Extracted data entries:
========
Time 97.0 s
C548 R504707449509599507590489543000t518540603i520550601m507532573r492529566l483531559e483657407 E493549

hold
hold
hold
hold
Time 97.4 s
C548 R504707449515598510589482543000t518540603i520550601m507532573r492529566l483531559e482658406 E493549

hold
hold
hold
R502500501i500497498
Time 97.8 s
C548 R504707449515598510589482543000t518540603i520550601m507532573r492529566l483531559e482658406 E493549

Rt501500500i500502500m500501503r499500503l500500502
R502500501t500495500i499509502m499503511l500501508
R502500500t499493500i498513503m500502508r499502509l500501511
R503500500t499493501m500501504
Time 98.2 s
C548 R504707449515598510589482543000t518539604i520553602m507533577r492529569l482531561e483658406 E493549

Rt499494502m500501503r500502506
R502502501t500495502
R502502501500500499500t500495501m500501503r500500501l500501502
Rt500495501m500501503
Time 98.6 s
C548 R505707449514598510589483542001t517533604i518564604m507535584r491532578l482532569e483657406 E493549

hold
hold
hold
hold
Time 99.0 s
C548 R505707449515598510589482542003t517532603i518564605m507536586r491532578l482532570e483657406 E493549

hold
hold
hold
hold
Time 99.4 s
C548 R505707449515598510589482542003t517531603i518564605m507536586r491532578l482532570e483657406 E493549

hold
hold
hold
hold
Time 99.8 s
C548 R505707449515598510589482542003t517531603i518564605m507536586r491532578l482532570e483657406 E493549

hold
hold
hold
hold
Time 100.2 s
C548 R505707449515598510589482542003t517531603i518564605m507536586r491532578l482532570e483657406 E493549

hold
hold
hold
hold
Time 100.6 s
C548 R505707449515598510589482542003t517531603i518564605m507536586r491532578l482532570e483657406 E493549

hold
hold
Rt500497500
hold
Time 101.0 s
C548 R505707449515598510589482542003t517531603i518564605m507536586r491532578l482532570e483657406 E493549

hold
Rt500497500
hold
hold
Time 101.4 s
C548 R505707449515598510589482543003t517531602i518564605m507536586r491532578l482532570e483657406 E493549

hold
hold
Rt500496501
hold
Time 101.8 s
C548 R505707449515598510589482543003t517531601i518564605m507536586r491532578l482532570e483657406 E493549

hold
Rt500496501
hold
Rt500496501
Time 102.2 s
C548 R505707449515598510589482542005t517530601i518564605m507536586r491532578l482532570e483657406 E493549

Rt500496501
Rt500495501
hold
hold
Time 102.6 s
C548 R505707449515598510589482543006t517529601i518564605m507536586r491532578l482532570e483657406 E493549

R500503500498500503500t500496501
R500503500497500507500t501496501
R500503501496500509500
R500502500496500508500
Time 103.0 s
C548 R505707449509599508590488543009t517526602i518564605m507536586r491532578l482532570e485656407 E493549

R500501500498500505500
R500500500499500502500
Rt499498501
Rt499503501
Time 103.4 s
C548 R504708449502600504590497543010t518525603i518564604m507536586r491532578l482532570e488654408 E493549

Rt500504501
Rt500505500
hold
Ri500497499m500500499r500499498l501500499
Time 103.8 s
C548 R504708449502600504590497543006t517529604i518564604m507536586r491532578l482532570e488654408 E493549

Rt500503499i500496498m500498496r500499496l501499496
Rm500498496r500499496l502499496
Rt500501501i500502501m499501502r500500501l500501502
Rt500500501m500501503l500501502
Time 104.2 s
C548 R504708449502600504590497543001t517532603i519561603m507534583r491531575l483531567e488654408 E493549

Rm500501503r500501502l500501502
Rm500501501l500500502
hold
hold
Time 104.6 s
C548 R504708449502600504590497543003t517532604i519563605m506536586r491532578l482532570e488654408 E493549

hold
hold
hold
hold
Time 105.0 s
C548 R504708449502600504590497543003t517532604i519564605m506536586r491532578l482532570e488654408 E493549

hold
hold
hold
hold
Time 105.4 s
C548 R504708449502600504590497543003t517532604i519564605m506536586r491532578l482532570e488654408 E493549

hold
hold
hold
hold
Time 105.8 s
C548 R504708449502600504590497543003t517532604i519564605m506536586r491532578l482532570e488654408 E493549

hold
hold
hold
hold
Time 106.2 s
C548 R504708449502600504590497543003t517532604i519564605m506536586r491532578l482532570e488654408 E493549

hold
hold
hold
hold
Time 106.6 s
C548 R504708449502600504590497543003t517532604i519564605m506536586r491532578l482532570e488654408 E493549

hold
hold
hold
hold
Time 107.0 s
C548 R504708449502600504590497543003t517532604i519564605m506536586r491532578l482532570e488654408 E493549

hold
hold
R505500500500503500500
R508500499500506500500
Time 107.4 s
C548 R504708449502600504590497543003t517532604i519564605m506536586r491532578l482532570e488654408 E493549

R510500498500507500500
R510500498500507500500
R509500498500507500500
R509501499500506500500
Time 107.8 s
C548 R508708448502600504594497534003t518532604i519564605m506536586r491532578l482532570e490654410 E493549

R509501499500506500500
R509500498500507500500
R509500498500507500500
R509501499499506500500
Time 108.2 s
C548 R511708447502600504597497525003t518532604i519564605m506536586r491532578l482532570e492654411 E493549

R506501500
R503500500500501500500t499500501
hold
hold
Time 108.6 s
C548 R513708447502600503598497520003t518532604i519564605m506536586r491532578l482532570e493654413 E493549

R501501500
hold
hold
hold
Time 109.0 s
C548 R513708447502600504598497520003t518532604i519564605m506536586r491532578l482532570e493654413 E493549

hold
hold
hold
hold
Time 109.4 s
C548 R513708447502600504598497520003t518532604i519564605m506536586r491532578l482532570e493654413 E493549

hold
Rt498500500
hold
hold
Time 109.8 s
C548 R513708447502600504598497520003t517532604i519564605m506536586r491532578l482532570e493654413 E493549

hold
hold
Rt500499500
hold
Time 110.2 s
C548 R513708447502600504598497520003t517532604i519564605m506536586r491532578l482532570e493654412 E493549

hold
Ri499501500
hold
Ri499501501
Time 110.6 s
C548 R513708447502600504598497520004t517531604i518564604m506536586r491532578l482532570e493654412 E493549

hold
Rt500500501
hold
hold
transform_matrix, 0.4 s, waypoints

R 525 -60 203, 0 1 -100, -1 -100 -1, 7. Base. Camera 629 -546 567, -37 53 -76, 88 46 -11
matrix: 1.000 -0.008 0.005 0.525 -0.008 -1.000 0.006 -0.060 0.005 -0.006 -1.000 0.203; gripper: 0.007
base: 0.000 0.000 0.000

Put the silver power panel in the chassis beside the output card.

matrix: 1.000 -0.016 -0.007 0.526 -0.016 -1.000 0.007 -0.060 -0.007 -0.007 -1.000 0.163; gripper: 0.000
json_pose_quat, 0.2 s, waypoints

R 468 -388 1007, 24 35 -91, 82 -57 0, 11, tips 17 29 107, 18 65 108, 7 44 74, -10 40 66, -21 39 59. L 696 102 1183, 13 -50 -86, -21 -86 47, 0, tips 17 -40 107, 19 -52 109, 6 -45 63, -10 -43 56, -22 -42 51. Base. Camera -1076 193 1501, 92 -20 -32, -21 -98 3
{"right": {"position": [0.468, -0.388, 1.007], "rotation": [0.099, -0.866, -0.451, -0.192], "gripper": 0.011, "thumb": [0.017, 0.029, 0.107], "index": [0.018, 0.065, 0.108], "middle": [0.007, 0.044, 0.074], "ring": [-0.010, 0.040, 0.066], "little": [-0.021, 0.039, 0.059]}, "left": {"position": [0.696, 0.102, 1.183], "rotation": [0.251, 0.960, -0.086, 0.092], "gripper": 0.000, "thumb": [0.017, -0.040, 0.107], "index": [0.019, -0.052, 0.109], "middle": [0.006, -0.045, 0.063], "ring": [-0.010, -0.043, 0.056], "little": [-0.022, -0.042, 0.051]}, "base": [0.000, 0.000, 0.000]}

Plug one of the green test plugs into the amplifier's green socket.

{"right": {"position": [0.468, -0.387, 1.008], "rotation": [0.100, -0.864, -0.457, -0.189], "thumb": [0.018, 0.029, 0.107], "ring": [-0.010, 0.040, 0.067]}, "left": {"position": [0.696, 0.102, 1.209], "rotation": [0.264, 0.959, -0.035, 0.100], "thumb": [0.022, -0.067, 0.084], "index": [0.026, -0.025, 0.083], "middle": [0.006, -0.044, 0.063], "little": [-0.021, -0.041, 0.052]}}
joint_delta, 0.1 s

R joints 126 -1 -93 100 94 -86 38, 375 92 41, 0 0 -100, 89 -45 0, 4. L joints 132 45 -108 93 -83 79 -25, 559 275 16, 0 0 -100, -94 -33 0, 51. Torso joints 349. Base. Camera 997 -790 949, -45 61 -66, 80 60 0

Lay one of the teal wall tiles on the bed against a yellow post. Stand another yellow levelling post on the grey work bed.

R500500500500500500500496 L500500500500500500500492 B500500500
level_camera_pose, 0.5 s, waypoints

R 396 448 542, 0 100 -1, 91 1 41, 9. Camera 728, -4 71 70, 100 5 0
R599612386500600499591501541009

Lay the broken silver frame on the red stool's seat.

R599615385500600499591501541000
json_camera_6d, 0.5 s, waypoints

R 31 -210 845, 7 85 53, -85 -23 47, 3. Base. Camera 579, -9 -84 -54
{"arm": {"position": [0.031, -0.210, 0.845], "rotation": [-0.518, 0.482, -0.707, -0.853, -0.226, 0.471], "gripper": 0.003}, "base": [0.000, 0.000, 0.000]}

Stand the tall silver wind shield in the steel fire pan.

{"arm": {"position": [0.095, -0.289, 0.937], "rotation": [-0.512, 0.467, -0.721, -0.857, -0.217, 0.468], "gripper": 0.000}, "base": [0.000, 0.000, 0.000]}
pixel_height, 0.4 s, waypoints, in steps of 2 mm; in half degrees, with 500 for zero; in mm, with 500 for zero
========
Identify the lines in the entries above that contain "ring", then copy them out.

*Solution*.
{"right": {"position": [0.468, -0.388, 1.007], "rotation": [0.099, -0.866, -0.451, -0.192], "gripper": 0.011, "thumb": [0.017, 0.029, 0.107], "index": [0.018, 0.065, 0.108], "middle": [0.007, 0.044, 0.074], "ring": [-0.010, 0.040, 0.066], "little": [-0.021, 0.039, 0.059]}, "left": {"position": [0.696, 0.102, 1.183], "rotation": [0.251, 0.960, -0.086, 0.092], "gripper": 0.000, "thumb": [0.017, -0.040, 0.107], "index": [0.019, -0.052, 0.109], "middle": [0.006, -0.045, 0.063], "ring": [-0.010, -0.043, 0.056], "little": [-0.022, -0.042, 0.051]}, "base": [0.000, 0.000, 0.000]}
{"right": {"position": [0.468, -0.387, 1.008], "rotation": [0.100, -0.864, -0.457, -0.189], "thumb": [0.018, 0.029, 0.107], "ring": [-0.010, 0.040, 0.067]}, "left": {"position": [0.696, 0.102, 1.209], "rotation": [0.264, 0.959, -0.035, 0.100], "thumb": [0.022, -0.067, 0.084], "index": [0.026, -0.025, 0.083], "middle": [0.006, -0.044, 0.063], "little": [-0.021, -0.041, 0.052]}}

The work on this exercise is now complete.